Mendengar suara sang istri pangeran Tatius segera menoleh dan alangkah terkejutnya dia hingga kedua bola mata Pangeran Tatius membulat seketika.


"Sayang apa yang kau lakukan,"


"Ini,panas Aku mau buka,"


"Jangan," Teriak Pangeran Tatius melarang." dengan perasaan kesal Pangeran Tatius menghampiri sosok manusia misterius yang sudah berubah menjadi seekor katak.


"Apa yang kau lakukan pada istri ku, hah?"


"Tidak ada Aku hanya memberikan minuman yang ada obat perangsang nya saja,"


"Kurang ajar Aku bunuh kau," Pangeran Tatius yang murka dan berniat memberikan serangan Kembali suara sang istri mengganggunya.


"Panas Aku tidak tahan,"


"Iya, sayang sebentar," jawab Pangeran Tatius," kali ini Lo selamat tapi ingat Aku tidak akan melepaskan mu, jadi tinggal lah kau sini selamanya," teriak Pangeran Tatius yang mana langsung mengeluarkan kekuatan gaibnya untuk menggikat sang Katak, kemudian dengan cepat terbang melesat membawa Tania pergi dari tempat itu, Tania yang dalam pengaruh obat perangsang dengan mata terpejam menciumi tengkuk leher sang suami yang mengendong nya.


Pangeran Tatius yang merasakan ada sensasi asing dari sang istri mencoba menahannya, sensasi geli dan tiba-tiba ada gelayar aneh yang sangat panas tiba tiba hadir menyergapnya.


"Sayang bersabarlah, kamu boleh lakukan di Rumah jangan disini."ucap Pangeran Tatius menggingatkan.


"Ayo...!panas ini."


"Iya, sebentar,"jawab Pangeran Tatius yang sedikit geli dengan tingkah sang istri bibirnya menyunggingkan sebuah senyuman merass gemas dengan gadis yang ada dalam gendongan nya.

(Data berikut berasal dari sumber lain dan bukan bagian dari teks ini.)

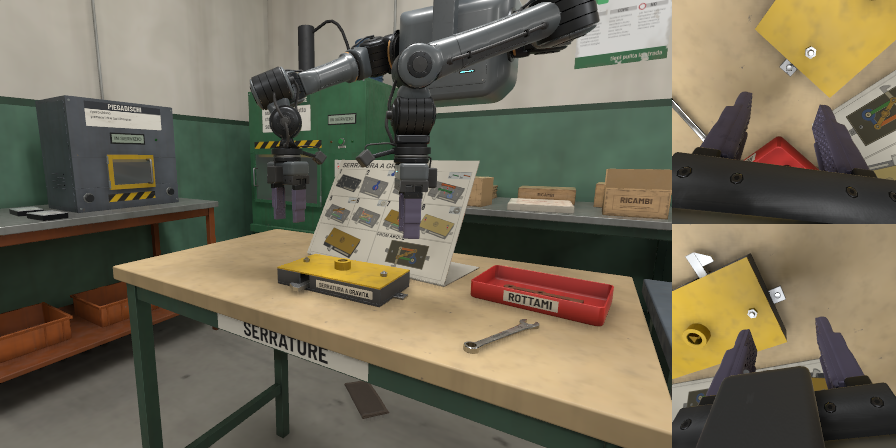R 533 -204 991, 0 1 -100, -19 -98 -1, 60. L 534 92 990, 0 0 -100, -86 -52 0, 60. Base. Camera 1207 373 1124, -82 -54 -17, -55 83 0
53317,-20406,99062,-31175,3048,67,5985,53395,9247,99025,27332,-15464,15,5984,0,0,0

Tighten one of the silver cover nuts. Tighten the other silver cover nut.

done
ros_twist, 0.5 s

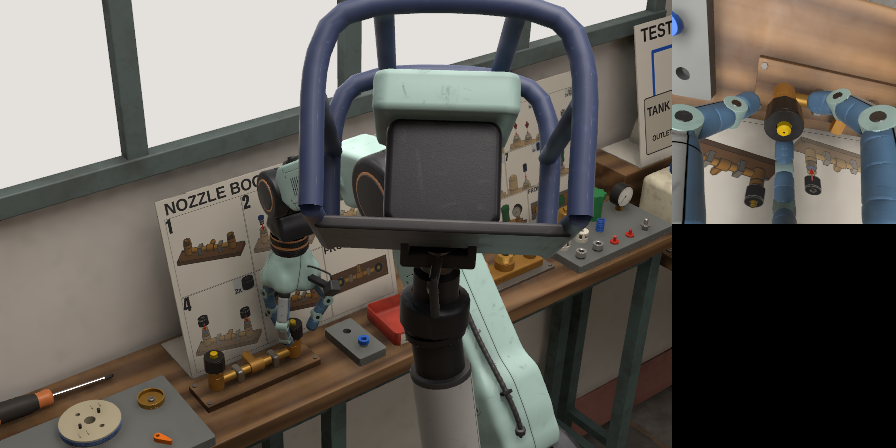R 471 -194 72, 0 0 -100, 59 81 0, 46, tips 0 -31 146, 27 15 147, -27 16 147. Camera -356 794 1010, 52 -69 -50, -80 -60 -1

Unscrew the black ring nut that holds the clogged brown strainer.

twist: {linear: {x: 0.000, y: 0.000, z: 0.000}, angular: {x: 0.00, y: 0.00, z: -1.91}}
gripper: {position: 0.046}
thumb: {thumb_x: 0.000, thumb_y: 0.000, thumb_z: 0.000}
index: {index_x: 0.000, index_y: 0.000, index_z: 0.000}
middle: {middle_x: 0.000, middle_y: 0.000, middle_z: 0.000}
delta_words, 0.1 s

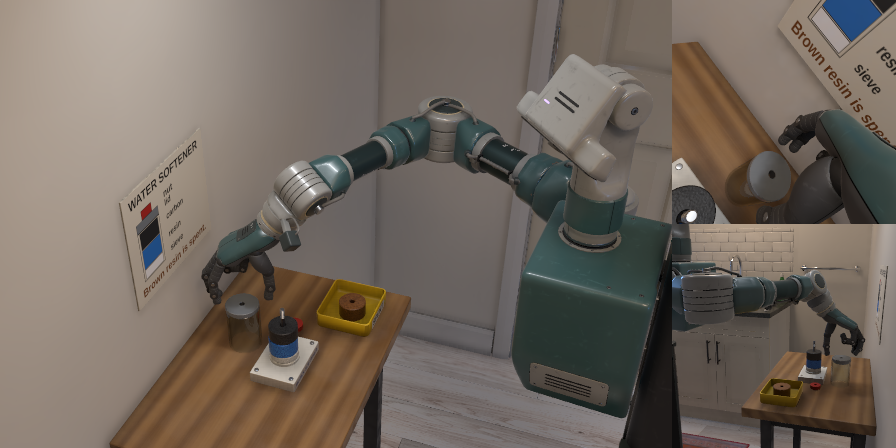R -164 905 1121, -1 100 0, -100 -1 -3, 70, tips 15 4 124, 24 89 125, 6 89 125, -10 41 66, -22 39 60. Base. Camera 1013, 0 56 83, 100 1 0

"Ternyata lucu juga jika Tania yang minta."lirih Pangeran Tatius bermonolog sendiri.


Tak lama kemudian Pangeran Tatius dan Tania sudah sampai di Dalam Rumah, Pangeran Tatius sengaja membawa Tania masuk kedalam kamar melalui jendela dan dengan hati-hati merebahkan sang istri setelah mengunci semua pintu, Pangeran Tatius khawatir apa yang akan istrinya lakukan dilihat dan di intip orang.


Dengan santai dan tenang Pangeran Tatius merebahkan tubuhnya di samping sang istri.


"Nah, sudah lakukan apapun yang mau kamu lakukan,"ucap Pangeran Tatius yang mengetahui jika istri nya akan meminta jatah, meskipun sedikit geli Pangeran Tatius memilih menunggu sang istri yang bergerak meskipun dirinya sendiri sedang menahan keinginan untuk tidak menyerang lebih dulu.


Tania yang sudah membuka baju atasan tiba-tiba mendorong tubuh Pangeran Tatius dengan kakinya.


Dorongan yang cukup kuat membuat Pangeran Tatius terjatuh dari atas Ranjang.


"Sayang kok Aku kamu tendang sih dan itu kenapa di tutup lagi gak papa dibuka saja Aku juga mau melihat keindahan nya,"


"Pergi...!hueek ..hueek kamu bau katak."Teriak Tania sambil menutup hidung nya.


"Pergi kemana sayang ini kan kamarku juga."


"Mandi sana, bauuuu,"


"Sssst... jangan keras-keras malu di dengar orang, iya-iya Aku mandi, kamu tunggu ya."


Pangeran Tatius segera pergi masuk ke dalam kamar mandi.


"Sial, masak mau bercinta dan ingin menikmati belaian istri di suruh mandi dulu." grutu Pangeran Tatius dalam hati yang mana tiba-tiba bibirnya tersenyum."Ah cepat mandi sajalah Aku ingin tau bagaimana dia menggodaku pasti mengemaskan."Gumam Pangeran Tatius dalam hati.